Art & Antik: The Frauenknecht Exhibition 5-20 May

The buzz in Stuttgart this month is the Fraunknecht exhibition at Sarah Haberkern’s gallery, Art and Antik, across the street from Nagel Auktion Haus on Neckarstraße.

As one might expect from Bertram Frauenknecht there was a smattering of outstanding Shahsevan soumacs but surprisingly they took second seat to a number of other categories.

The gallery owner Sarah Haberkern (right)

Among these categories Bertram’s Persian bags were numerous and quite good. There were 2 eye catching Afshar chuval faces, a big boteh number and a quite old medallion example that was even better. His Kurds were whey better yet with a chunky salt bag, and an unusual mina khani interpretation bag face that emphasized one of the elements of this design as a center medallion. Other Persian bags included a unique complete mixed technique Bakhtiari chuval with pile closure panels, a wonderful djidjim fragment, and a late but great mixed pile and warp-faced plain weave Shahsevan band that displayed one of the most entertaining mythical beasts seen yet. Rounding out the Persian offerings there were two classical fragments.

Asmalyk

As expected, the few Turkoman weavings in the show were all of a singular nature. His small Yomud asmalyk had an unusual palette and unique interpretation of the ashik design. Three tent band fragments were shown; a Yomud with off the charts scale, an Arabatchie that screamed “old”, and a rare Salor example. For those that appreciate condition there was a perfect, full pile, 3 gul “Eagle Group” torba and an ak chuval in perfect shape with pristine colors.

Even the Belouch were present with 2 vividly colored balishts, a complete, full pile, square prayer rug, and what looked to be a very old camel field rug.

Turkey was well represented with two 18th century kelim halves, both band formats, one plain and the other with completely geometric, simplified, variations of the dragon theme + a Konya fragment sporting a concentric sawtooth medallion resolving into a pair of parallel crenallated poles at top and bottom.
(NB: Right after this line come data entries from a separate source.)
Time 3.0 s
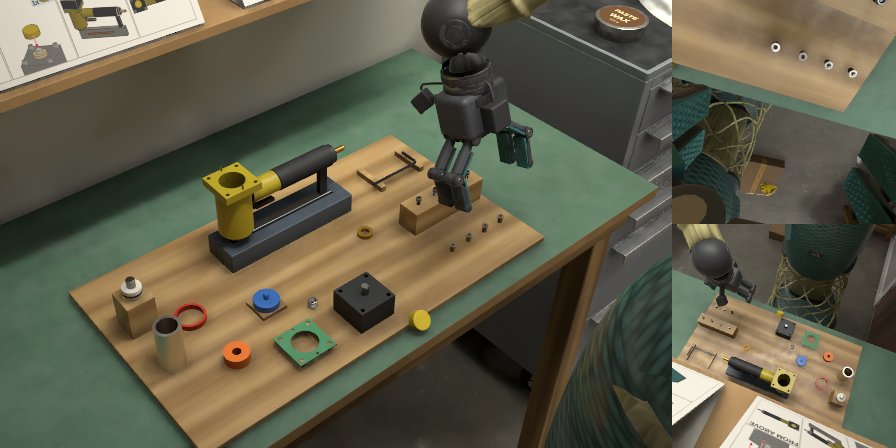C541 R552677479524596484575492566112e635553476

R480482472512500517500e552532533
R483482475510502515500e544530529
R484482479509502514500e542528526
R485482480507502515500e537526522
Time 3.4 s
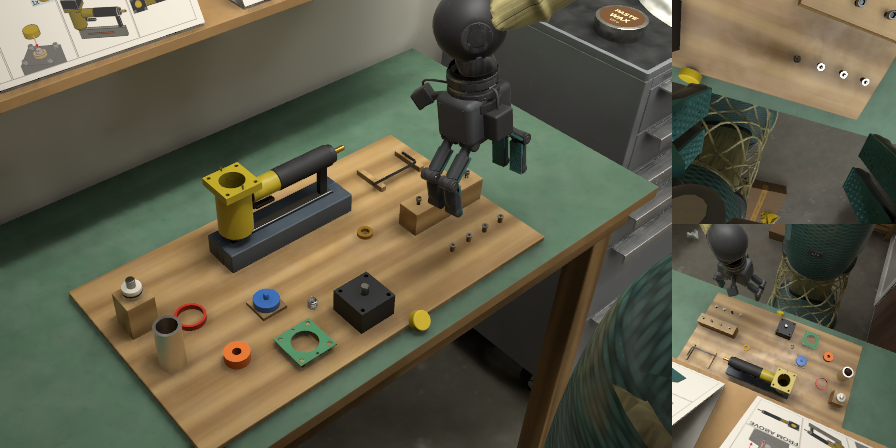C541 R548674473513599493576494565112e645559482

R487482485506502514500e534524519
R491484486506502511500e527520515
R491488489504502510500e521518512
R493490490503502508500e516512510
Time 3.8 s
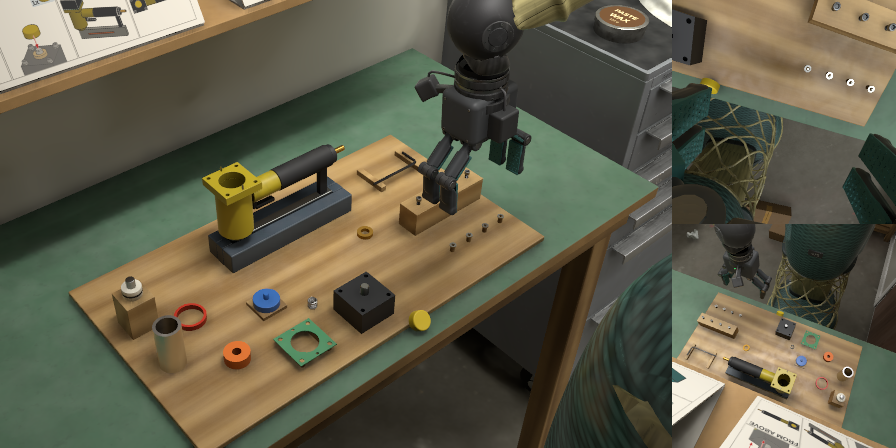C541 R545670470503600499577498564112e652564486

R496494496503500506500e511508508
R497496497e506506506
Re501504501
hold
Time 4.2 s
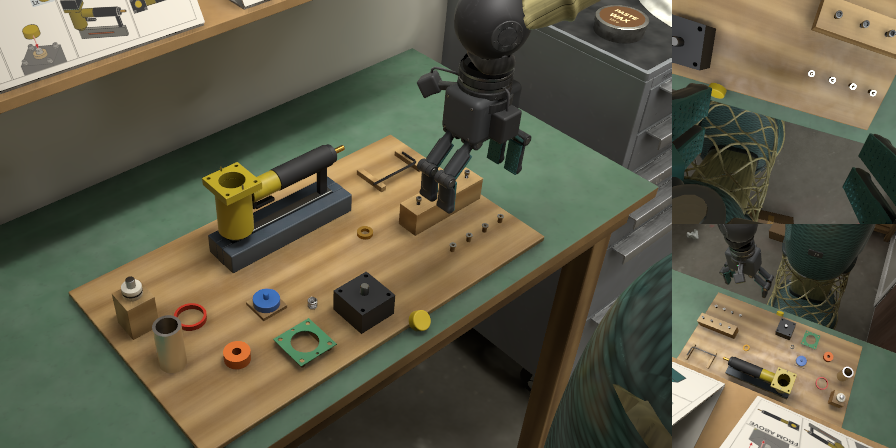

In addition there was a large18th century medallion Konya, an intriguing 17th century Sivas, a radio carbon dated Konya with exquisite borders, and a rare design Lotto fragment. Caucasians were represented with an early village keyhole medallion rug that well might be unique and one half of an early Bidjov notable for its scale, color, and articulation of design.

China was a bit under represented with only one rug fragment but of course it was rare and old: an early Ming piece that is essentially the corner of the rug with a good bit of plain field, the corner element (1/4 of a radiant disc) and sections of both the vertical and horizontal borders with a meandering line and demi-motifs that could easily be extrapolated into an all over field design.

The textiles represented one of the two star attractions of the show. There were 2 Sefavid panels; one composed of mille fleur botehs and the other showing delicate vertical bands, one 16th century Ottoman velvet fragment in a beautiful shade of lac, a fantastic green 16th century Sicilian velvet, a wonderful Ottoman era Algerian embroidery with vivid but mellowed colors, a Song dynasty (11th century) kesi hair wrap with unique banded design bravely attributed to central Asia, one of the earliest embroidered Turkoman hair pieces that this reviewer has ever seen, and a Russian brocade that is quite unlike anything else.

Central Asian weaving 100 B.C.

The real beef of this event, the raison d’etre, though was 3 fragments of a nature seldom seen in gallery exhibitions. Two wool central Asian weavings, one dating to 500 B.C. and the other, a youngster, dated to 100 B.C. Each is produced in a warp-faced twill and both have remarkably fresh colors for the age or any other age. The third fragment is unique to my experience. The design(s) and articulation thereof is geometric and extremely refined given the low horizontal knot count. This refinement of design is achieved by its high vertical count. The weave is packed beyond the weightiest Bidjar resulting in what seems to be a structurally singular weaving. Viewing the piece creates an extreme desire to see more.

Central Asian weaving dated 500 B.C.

I find Frau Haberkern to be quite charming and hospitable. The show is scheduled to end on 20 May but rumor is that it may extend a few days beyond that.